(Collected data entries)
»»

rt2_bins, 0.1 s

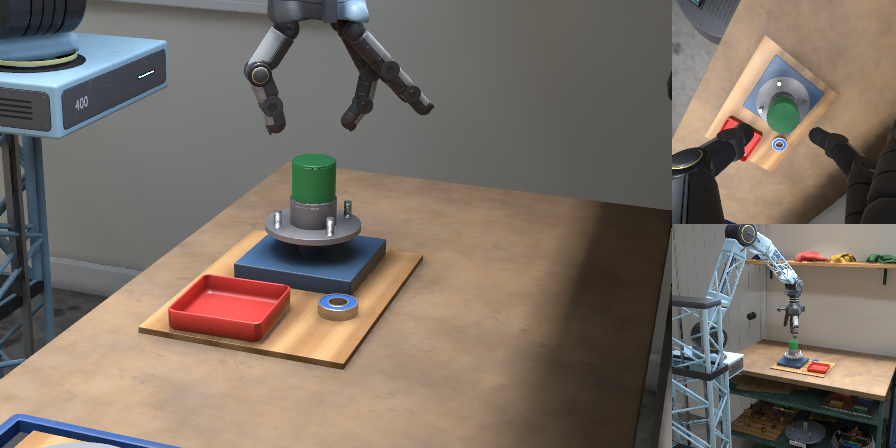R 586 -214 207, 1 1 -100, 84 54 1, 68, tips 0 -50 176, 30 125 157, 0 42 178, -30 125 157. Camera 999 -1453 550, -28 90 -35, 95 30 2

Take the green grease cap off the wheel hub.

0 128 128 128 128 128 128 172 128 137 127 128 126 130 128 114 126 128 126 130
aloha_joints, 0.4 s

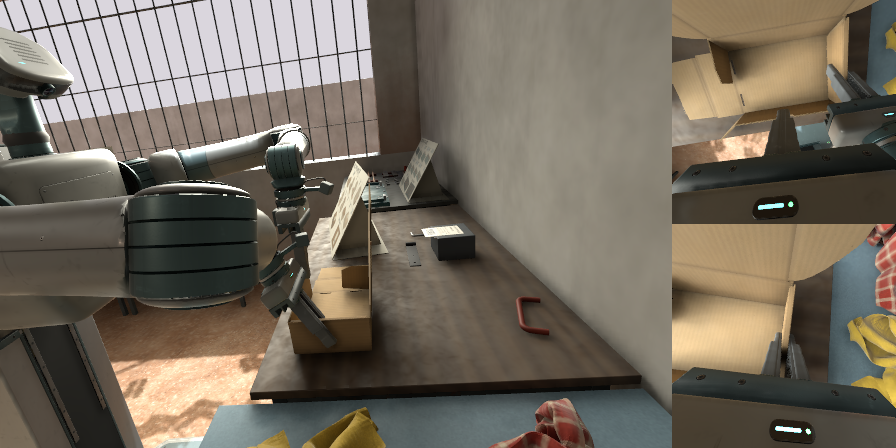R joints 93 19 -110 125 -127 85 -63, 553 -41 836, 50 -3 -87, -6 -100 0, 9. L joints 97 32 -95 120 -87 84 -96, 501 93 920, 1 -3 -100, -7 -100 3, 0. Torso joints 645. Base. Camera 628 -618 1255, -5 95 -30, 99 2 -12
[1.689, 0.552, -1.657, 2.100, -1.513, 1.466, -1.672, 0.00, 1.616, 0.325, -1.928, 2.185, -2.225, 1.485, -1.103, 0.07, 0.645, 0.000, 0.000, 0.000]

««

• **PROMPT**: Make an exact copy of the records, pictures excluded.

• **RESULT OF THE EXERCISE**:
rt2_bins, 0.1 s

R 586 -214 207, 1 1 -100, 84 54 1, 68, tips 0 -50 176, 30 125 157, 0 42 178, -30 125 157. Camera 999 -1453 550, -28 90 -35, 95 30 2

Take the green grease cap off the wheel hub.

0 128 128 128 128 128 128 172 128 137 127 128 126 130 128 114 126 128 126 130
aloha_joints, 0.4 s

R joints 93 19 -110 125 -127 85 -63, 553 -41 836, 50 -3 -87, -6 -100 0, 9. L joints 97 32 -95 120 -87 84 -96, 501 93 920, 1 -3 -100, -7 -100 3, 0. Torso joints 645. Base. Camera 628 -618 1255, -5 95 -30, 99 2 -12
[1.689, 0.552, -1.657, 2.100, -1.513, 1.466, -1.672, 0.00, 1.616, 0.325, -1.928, 2.185, -2.225, 1.485, -1.103, 0.07, 0.645, 0.000, 0.000, 0.000]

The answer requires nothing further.